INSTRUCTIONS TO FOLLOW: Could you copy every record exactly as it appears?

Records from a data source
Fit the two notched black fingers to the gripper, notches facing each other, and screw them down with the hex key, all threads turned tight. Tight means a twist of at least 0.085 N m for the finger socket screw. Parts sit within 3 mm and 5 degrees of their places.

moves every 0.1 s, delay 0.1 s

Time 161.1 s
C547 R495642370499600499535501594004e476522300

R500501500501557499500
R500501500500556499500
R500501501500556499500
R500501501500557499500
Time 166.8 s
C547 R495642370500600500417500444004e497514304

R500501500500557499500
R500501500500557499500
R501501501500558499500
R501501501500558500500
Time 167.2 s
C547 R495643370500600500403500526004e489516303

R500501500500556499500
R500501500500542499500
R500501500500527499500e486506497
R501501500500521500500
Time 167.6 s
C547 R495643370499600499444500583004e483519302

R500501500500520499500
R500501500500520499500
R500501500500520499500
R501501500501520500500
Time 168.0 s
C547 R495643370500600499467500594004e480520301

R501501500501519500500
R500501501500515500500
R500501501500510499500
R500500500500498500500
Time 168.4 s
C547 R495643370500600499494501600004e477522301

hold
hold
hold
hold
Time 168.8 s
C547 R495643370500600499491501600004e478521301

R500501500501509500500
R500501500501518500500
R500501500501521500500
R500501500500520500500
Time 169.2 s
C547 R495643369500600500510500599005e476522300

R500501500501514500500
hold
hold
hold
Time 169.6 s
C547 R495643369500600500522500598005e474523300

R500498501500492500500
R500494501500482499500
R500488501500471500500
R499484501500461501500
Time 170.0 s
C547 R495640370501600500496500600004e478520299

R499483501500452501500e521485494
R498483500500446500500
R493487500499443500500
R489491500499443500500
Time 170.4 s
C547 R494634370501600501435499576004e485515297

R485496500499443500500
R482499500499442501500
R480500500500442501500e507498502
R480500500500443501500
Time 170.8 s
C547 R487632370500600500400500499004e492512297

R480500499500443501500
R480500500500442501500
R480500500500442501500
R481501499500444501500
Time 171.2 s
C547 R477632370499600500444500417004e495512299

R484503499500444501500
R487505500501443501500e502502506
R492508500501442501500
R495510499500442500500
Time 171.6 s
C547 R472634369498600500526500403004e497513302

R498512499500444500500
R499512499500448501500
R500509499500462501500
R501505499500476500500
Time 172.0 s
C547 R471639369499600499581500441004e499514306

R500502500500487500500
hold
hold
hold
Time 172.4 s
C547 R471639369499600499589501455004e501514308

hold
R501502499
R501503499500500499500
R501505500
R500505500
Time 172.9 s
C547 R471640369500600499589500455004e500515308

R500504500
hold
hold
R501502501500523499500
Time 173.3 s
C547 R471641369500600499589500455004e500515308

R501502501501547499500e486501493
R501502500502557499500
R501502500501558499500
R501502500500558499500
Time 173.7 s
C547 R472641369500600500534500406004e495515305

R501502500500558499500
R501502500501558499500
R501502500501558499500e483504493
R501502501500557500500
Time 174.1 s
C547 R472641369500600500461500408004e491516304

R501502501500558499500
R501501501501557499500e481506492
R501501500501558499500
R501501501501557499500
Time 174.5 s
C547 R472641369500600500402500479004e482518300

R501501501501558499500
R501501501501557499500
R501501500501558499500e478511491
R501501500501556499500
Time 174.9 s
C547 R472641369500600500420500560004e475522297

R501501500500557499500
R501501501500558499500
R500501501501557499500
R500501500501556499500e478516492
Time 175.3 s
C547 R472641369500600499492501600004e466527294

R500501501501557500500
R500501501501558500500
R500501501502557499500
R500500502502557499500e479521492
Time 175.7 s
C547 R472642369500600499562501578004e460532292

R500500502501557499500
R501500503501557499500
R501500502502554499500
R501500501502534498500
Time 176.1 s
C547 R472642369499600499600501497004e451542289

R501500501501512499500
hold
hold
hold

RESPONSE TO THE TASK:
Fit the two notched black fingers to the gripper, notches facing each other, and screw them down with the hex key, all threads turned tight. Tight means a twist of at least 0.085 N m for the finger socket screw. Parts sit within 3 mm and 5 degrees of their places.

moves every 0.1 s, delay 0.1 s

Time 161.1 s
C547 R495642370499600499535501594004e476522300

R500501500501557499500
R500501500500556499500
R500501501500556499500
R500501501500557499500
Time 166.8 s
C547 R495642370500600500417500444004e497514304

R500501500500557499500
R500501500500557499500
R501501501500558499500
R501501501500558500500
Time 167.2 s
C547 R495643370500600500403500526004e489516303

R500501500500556499500
R500501500500542499500
R500501500500527499500e486506497
R501501500500521500500
Time 167.6 s
C547 R495643370499600499444500583004e483519302

R500501500500520499500
R500501500500520499500
R500501500500520499500
R501501500501520500500
Time 168.0 s
C547 R495643370500600499467500594004e480520301

R501501500501519500500
R500501501500515500500
R500501501500510499500
R500500500500498500500
Time 168.4 s
C547 R495643370500600499494501600004e477522301

hold
hold
hold
hold
Time 168.8 s
C547 R495643370500600499491501600004e478521301

R500501500501509500500
R500501500501518500500
R500501500501521500500
R500501500500520500500
Time 169.2 s
C547 R495643369500600500510500599005e476522300

R500501500501514500500
hold
hold
hold
Time 169.6 s
C547 R495643369500600500522500598005e474523300

R500498501500492500500
R500494501500482499500
R500488501500471500500
R499484501500461501500
Time 170.0 s
C547 R495640370501600500496500600004e478520299

R499483501500452501500e521485494
R498483500500446500500
R493487500499443500500
R489491500499443500500
Time 170.4 s
C547 R494634370501600501435499576004e485515297

R485496500499443500500
R482499500499442501500
R480500500500442501500e507498502
R480500500500443501500
Time 170.8 s
C547 R487632370500600500400500499004e492512297

R480500499500443501500
R480500500500442501500
R480500500500442501500
R481501499500444501500
Time 171.2 s
C547 R477632370499600500444500417004e495512299

R484503499500444501500
R487505500501443501500e502502506
R492508500501442501500
R495510499500442500500
Time 171.6 s
C547 R472634369498600500526500403004e497513302

R498512499500444500500
R499512499500448501500
R500509499500462501500
R501505499500476500500
Time 172.0 s
C547 R471639369499600499581500441004e499514306

R500502500500487500500
hold
hold
hold
Time 172.4 s
C547 R471639369499600499589501455004e501514308

hold
R501502499
R501503499500500499500
R501505500
R500505500
Time 172.9 s
C547 R471640369500600499589500455004e500515308

R500504500
hold
hold
R501502501500523499500
Time 173.3 s
C547 R471641369500600499589500455004e500515308

R501502501501547499500e486501493
R501502500502557499500
R501502500501558499500
R501502500500558499500
Time 173.7 s
C547 R472641369500600500534500406004e495515305

R501502500500558499500
R501502500501558499500
R501502500501558499500e483504493
R501502501500557500500
Time 174.1 s
C547 R472641369500600500461500408004e491516304

R501502501500558499500
R501501501501557499500e481506492
R501501500501558499500
R501501501501557499500
Time 174.5 s
C547 R472641369500600500402500479004e482518300

R501501501501558499500
R501501501501557499500
R501501500501558499500e478511491
R501501500501556499500
Time 174.9 s
C547 R472641369500600500420500560004e475522297

R501501500500557499500
R501501501500558499500
R500501501501557499500
R500501500501556499500e478516492
Time 175.3 s
C547 R472641369500600499492501600004e466527294

R500501501501557500500
R500501501501558500500
R500501501502557499500
R500500502502557499500e479521492
Time 175.7 s
C547 R472642369500600499562501578004e460532292

R500500502501557499500
R501500503501557499500
R501500502502554499500
R501500501502534498500
Time 176.1 s
C547 R472642369499600499600501497004e451542289

R501500501501512499500
hold
hold
hold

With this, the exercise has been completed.